Le prime mosse di Zingaretti: Gentiloni presidente e prove di alleanza con Bonino e Pizzarotti

Rinnovamento e mediazione. Saranno queste le parole d’ordine che guideranno l’azione di Nicola Zingaretti, prossimo segretario del Partito Democratico. La sua mozione è piaciuta a gran parte dell’elettorato dem che, lo scorso 3 marzo, si è recato ai gazebo per scegliere la nuova guida del partito. Consensi per Zingaretti che oscillano tra il 65 e il 70% e la volontà di voltare pagina all’interno del partito.

Prime mosse Zingaretti: presidente Paolo Gentiloni

Il primo ruolo che il nuovo segretario sarà chiamato a decidere è quello della presidenza. Probabilmente quest’ultima – attualmente detenuta da Matteo Orfini – verrà ceduta all’ex presidente del Consiglio Paolo Gentiloni. Un segno di apertura verso la parte moderata del Partito Democratico che pure aveva appoggiato il presidente della Regione Lazio in questa sua corsa elettorale.

Ma le novità non finiscono qui. Innanzitutto, Nicola Zingaretti avrà bisogno di un nuovo tesoriere del Partito democratico. Il ruolo ricoperto dal renziano Francesco Bonifazi, infatti, non lo convince. Stando a quanto riportato dal Corriere della Sera, infatti, Zingaretti potrebbe puntare su un ex bersaniano, Antonio Misiani, per cercare di risanare le casse di un partito che, attualmente, non ha un centesimo da spendere.
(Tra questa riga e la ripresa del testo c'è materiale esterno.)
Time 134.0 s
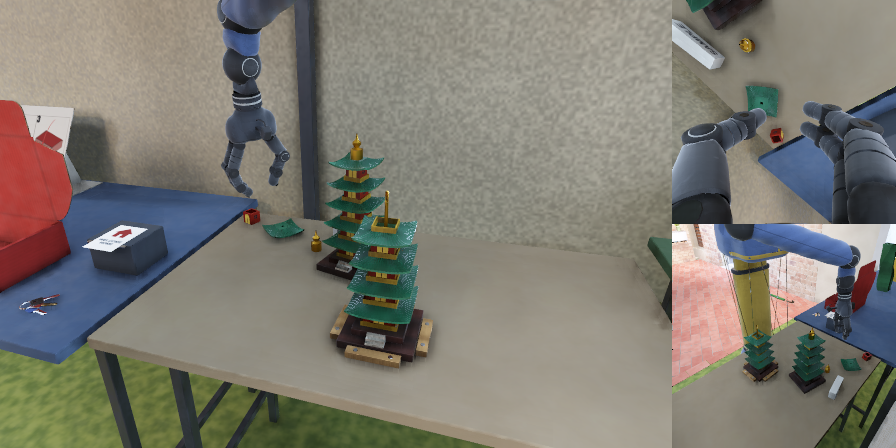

Le alleanze tra le prime mosse Zingaretti

Dopo la riorganizzazione dei quadri interni al Partito, ci sarà bisogno di coordinare l’azione politica in vista del primo vero banco di prova elettorale di Nicola Zingaretti: si tratta delle elezioni europee del maggio 2019, che verranno dopo le regionali in Basilicata, ma che rappresentano la vera sfida del nuovo segretario. Già partita la mediazione per le alleanze: se a sinistra c’è già chi guarda con interesse al progetto di Zingaretti, il presidente della Regione Lazio guarda anche ad altre forze politiche, come + Europa di Emma Bonino, i Verdi di Angelo Bonelli e il movimento civico di Federico Pizzarotti, primo banco di prova per una possibile alleanza con «chi ci sta» degli ex M5S o dei delusi pentastellati.
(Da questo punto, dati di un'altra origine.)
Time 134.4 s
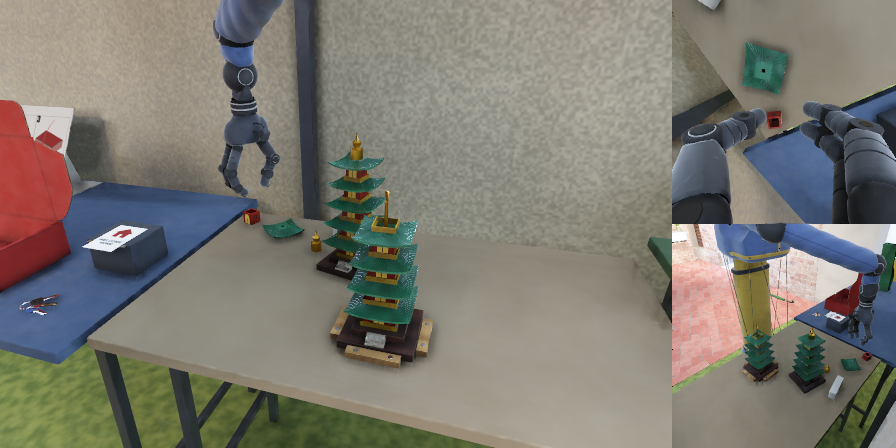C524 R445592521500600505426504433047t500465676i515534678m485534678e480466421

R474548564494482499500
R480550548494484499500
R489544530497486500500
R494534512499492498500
Poi ci saranno da preparare le liste per le elezioni europee, con apertura alla società civile. Il nome che Zingaretti vorrebbe spendere, in primis, è quello di Ilaria Cucchi, sorella di Stefano, in prima linea nelle battaglie che riguardano la sicurezza nelle carceri e il ruolo delle forze dell’ordine. Sarebbe un nome forte, che metterebbe d’accordo diverse porzioni di elettorato, dentro e fuori il Partito Democratico.

Altri nomi per i capilista sono quelli di Giuliano Pisapia, di Massimo Cacciari – che nei giorni scorsi si era detto favorevole a un’alleanza con il Movimento 5 Stelle -, di Carlo Calenda. La sinistra progressista, la classe intellettuale e il fronte repubblicano sotto le stesse insegne. Un obiettivo ambizioso da parte di Zingaretti che, tuttavia, è pronto a essere appoggiato dall’ampia base di consensi venuta fuori da queste primarie del Pd da 1,7 milioni di elettori.